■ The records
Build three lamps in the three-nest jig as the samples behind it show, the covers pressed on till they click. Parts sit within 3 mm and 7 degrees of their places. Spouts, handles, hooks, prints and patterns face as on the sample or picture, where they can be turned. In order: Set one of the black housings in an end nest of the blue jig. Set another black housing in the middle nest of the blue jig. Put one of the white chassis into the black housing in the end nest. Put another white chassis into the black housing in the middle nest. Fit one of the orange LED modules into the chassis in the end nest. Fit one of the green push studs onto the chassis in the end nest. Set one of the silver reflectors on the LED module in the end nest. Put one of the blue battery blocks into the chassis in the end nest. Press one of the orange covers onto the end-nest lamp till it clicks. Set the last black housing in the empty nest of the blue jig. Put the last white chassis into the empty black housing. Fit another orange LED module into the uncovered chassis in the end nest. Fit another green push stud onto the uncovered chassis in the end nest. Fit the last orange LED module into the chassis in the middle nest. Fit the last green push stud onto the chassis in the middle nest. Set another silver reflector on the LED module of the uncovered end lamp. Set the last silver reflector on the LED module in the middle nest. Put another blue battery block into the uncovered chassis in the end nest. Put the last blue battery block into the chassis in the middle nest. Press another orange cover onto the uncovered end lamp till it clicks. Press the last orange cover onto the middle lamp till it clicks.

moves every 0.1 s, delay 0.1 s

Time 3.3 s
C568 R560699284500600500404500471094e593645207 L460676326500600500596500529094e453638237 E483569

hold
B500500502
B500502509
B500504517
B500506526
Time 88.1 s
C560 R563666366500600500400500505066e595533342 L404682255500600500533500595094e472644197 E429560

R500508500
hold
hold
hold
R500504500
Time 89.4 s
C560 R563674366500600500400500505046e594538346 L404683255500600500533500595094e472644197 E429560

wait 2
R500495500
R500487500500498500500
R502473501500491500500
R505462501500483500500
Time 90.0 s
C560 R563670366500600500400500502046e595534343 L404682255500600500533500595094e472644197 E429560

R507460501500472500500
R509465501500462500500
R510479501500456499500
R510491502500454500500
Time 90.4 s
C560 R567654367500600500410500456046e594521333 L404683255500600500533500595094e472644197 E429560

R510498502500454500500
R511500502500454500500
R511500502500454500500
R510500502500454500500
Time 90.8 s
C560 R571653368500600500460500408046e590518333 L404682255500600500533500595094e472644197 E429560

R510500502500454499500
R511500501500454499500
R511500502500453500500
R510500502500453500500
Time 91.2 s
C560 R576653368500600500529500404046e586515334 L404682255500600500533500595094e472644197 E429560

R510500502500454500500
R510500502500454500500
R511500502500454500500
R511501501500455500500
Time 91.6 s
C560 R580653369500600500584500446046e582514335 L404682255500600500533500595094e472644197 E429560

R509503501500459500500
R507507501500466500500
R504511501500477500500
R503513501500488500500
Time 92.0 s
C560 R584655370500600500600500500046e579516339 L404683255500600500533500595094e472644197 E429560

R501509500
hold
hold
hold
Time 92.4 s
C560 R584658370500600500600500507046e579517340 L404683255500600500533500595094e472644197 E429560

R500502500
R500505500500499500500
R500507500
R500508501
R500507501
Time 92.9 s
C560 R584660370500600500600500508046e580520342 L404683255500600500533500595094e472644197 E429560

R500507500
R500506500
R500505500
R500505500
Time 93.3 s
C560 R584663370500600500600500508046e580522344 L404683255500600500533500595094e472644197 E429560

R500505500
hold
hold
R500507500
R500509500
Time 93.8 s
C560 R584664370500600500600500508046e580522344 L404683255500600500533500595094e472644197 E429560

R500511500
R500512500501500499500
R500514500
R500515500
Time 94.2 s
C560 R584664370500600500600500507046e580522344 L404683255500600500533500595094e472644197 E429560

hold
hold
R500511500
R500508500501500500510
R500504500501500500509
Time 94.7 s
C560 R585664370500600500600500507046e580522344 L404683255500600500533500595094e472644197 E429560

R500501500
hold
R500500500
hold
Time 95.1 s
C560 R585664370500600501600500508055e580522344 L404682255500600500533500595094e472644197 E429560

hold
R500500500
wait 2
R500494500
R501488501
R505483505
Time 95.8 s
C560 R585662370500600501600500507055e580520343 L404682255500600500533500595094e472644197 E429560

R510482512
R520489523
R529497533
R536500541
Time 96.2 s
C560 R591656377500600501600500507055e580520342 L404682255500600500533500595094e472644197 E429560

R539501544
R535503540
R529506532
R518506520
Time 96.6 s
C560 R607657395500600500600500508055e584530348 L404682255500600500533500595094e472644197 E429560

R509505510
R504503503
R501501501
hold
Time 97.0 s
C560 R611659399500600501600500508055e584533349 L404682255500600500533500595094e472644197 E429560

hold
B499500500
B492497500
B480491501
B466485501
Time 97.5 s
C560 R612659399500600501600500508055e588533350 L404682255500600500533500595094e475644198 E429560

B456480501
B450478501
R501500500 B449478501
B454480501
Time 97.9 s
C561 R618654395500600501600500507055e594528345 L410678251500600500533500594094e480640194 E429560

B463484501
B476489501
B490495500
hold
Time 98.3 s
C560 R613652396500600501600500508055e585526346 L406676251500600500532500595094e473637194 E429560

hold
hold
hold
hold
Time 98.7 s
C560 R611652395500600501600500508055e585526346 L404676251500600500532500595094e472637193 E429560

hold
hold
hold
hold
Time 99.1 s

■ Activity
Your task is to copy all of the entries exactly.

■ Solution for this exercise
Build three lamps in the three-nest jig as the samples behind it show, the covers pressed on till they click. Parts sit within 3 mm and 7 degrees of their places. Spouts, handles, hooks, prints and patterns face as on the sample or picture, where they can be turned. In order: Set one of the black housings in an end nest of the blue jig. Set another black housing in the middle nest of the blue jig. Put one of the white chassis into the black housing in the end nest. Put another white chassis into the black housing in the middle nest. Fit one of the orange LED modules into the chassis in the end nest. Fit one of the green push studs onto the chassis in the end nest. Set one of the silver reflectors on the LED module in the end nest. Put one of the blue battery blocks into the chassis in the end nest. Press one of the orange covers onto the end-nest lamp till it clicks. Set the last black housing in the empty nest of the blue jig. Put the last white chassis into the empty black housing. Fit another orange LED module into the uncovered chassis in the end nest. Fit another green push stud onto the uncovered chassis in the end nest. Fit the last orange LED module into the chassis in the middle nest. Fit the last green push stud onto the chassis in the middle nest. Set another silver reflector on the LED module of the uncovered end lamp. Set the last silver reflector on the LED module in the middle nest. Put another blue battery block into the uncovered chassis in the end nest. Put the last blue battery block into the chassis in the middle nest. Press another orange cover onto the uncovered end lamp till it clicks. Press the last orange cover onto the middle lamp till it clicks.

moves every 0.1 s, delay 0.1 s

Time 3.3 s
C568 R560699284500600500404500471094e593645207 L460676326500600500596500529094e453638237 E483569

hold
B500500502
B500502509
B500504517
B500506526
Time 88.1 s
C560 R563666366500600500400500505066e595533342 L404682255500600500533500595094e472644197 E429560

R500508500
hold
hold
hold
R500504500
Time 89.4 s
C560 R563674366500600500400500505046e594538346 L404683255500600500533500595094e472644197 E429560

wait 2
R500495500
R500487500500498500500
R502473501500491500500
R505462501500483500500
Time 90.0 s
C560 R563670366500600500400500502046e595534343 L404682255500600500533500595094e472644197 E429560

R507460501500472500500
R509465501500462500500
R510479501500456499500
R510491502500454500500
Time 90.4 s
C560 R567654367500600500410500456046e594521333 L404683255500600500533500595094e472644197 E429560

R510498502500454500500
R511500502500454500500
R511500502500454500500
R510500502500454500500
Time 90.8 s
C560 R571653368500600500460500408046e590518333 L404682255500600500533500595094e472644197 E429560

R510500502500454499500
R511500501500454499500
R511500502500453500500
R510500502500453500500
Time 91.2 s
C560 R576653368500600500529500404046e586515334 L404682255500600500533500595094e472644197 E429560

R510500502500454500500
R510500502500454500500
R511500502500454500500
R511501501500455500500
Time 91.6 s
C560 R580653369500600500584500446046e582514335 L404682255500600500533500595094e472644197 E429560

R509503501500459500500
R507507501500466500500
R504511501500477500500
R503513501500488500500
Time 92.0 s
C560 R584655370500600500600500500046e579516339 L404683255500600500533500595094e472644197 E429560

R501509500
hold
hold
hold
Time 92.4 s
C560 R584658370500600500600500507046e579517340 L404683255500600500533500595094e472644197 E429560

R500502500
R500505500500499500500
R500507500
R500508501
R500507501
Time 92.9 s
C560 R584660370500600500600500508046e580520342 L404683255500600500533500595094e472644197 E429560

R500507500
R500506500
R500505500
R500505500
Time 93.3 s
C560 R584663370500600500600500508046e580522344 L404683255500600500533500595094e472644197 E429560

R500505500
hold
hold
R500507500
R500509500
Time 93.8 s
C560 R584664370500600500600500508046e580522344 L404683255500600500533500595094e472644197 E429560

R500511500
R500512500501500499500
R500514500
R500515500
Time 94.2 s
C560 R584664370500600500600500507046e580522344 L404683255500600500533500595094e472644197 E429560

hold
hold
R500511500
R500508500501500500510
R500504500501500500509
Time 94.7 s
C560 R585664370500600500600500507046e580522344 L404683255500600500533500595094e472644197 E429560

R500501500
hold
R500500500
hold
Time 95.1 s
C560 R585664370500600501600500508055e580522344 L404682255500600500533500595094e472644197 E429560

hold
R500500500
wait 2
R500494500
R501488501
R505483505
Time 95.8 s
C560 R585662370500600501600500507055e580520343 L404682255500600500533500595094e472644197 E429560

R510482512
R520489523
R529497533
R536500541
Time 96.2 s
C560 R591656377500600501600500507055e580520342 L404682255500600500533500595094e472644197 E429560

R539501544
R535503540
R529506532
R518506520
Time 96.6 s
C560 R607657395500600500600500508055e584530348 L404682255500600500533500595094e472644197 E429560

R509505510
R504503503
R501501501
hold
Time 97.0 s
C560 R611659399500600501600500508055e584533349 L404682255500600500533500595094e472644197 E429560

hold
B499500500
B492497500
B480491501
B466485501
Time 97.5 s
C560 R612659399500600501600500508055e588533350 L404682255500600500533500595094e475644198 E429560

B456480501
B450478501
R501500500 B449478501
B454480501
Time 97.9 s
C561 R618654395500600501600500507055e594528345 L410678251500600500533500594094e480640194 E429560

B463484501
B476489501
B490495500
hold
Time 98.3 s
C560 R613652396500600501600500508055e585526346 L406676251500600500532500595094e473637194 E429560

hold
hold
hold
hold
Time 98.7 s
C560 R611652395500600501600500508055e585526346 L404676251500600500532500595094e472637193 E429560

hold
hold
hold
hold
Time 99.1 s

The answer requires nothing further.